Alle drei Unverträglichkeiten führen zu frappierend ähnlichen Symptomen. Wie die orientierende Diagnostik einfach erfolgen kann, erkläre ich in der nächsten News.


Quellen:
Kyra Kauffmann, Sascha Kauffmann: Der Histamin-Irrtum, VAK Verlag Kirchzarten 2021
Liu N, Sun S, Wang P, Sun Y, Hu Q, Wang X. The Mechanism of Secretion and Metabolism of Gut-Derived 5-Hydroxytryptamine. Int J Mol Sci. 2021 Jul 25;22(15):7931. doi: 10.3390/ijms22157931. PMID: 34360695; PMCID: PMC8347425.
Yano JM, Yu K, Donaldson GP, Shastri GG, Ann P, Ma L, Nagler CR, Ismagilov RF, Mazmanian SK, Hsiao EY. Indigenous bacteria from the gut microbiota regulate host serotonin biosynthesis. Cell. 2015 Apr 9;161(2):264-76. doi: 10.1016/j.cell.2015.02.047. Erratum in: Cell. 2015 Sep 24;163:258. PMID: 25860609; PMCID: PMC4393509.


Über die Autorin:


"Kyra Kauffmann, Jahrgang 1971, Mutter zweier kleiner Söhne, Volkswirtin, seit 20 Jahren niedergelassene Heilpraktikerin, Buchautorin, Dozentin, Journalistin und seit 3 Jahren begeisterte Medizinstudentin.
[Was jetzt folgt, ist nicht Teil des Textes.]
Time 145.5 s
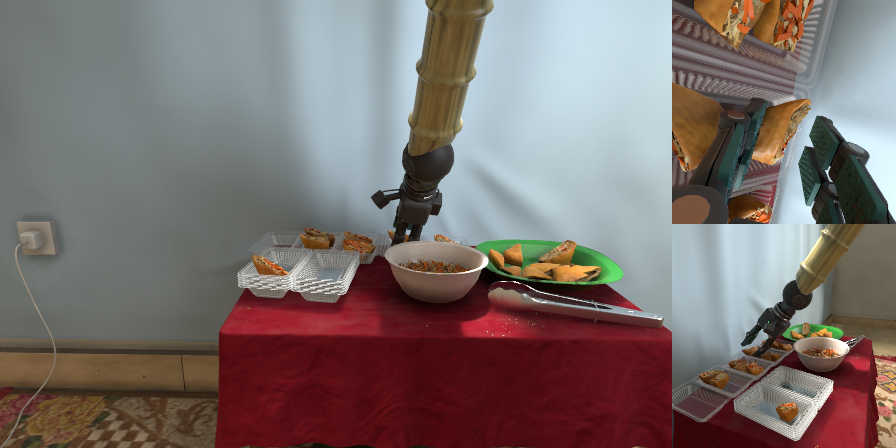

Zur Medizin kam ich durch meine eigene schwere Erkrankung mit Anfang 30, bei der mir seinerzeit kein Arzt wirklich helfen konnte. („Ihre Werte sind alle super – es ist alles rein psychisch!“). Hilfe bekam ich von Heilpraktikern, die zunächst einmal eine wirklich gründliche Labordiagnostik durchgeführt haben, ganz nach dem Vorbild von Dr. Ulrich Strunz. Es war eine neue Welt, die sich mir eröffnete und die Erkenntnisse, haben mich sofort fasziniert (ohnehin bin ich ein Zahlen-Daten-Fakten-Fan und habe nicht umsonst das Studium der VWL gewählt). Die Begeisterung war so groß, dass ich meinen alten Beruf an den Nagel hängte und Heilpraktikerin wurde. Meine Praxis führe ich seit 20 Jahren mit großer Begeisterung und bin – natürlich - auf Labordiagnostik spezialisiert und kann so oft vielen Symptomen auf den Grund gehen. In 2 Jahren hoffentlich dann auch als Ärztin.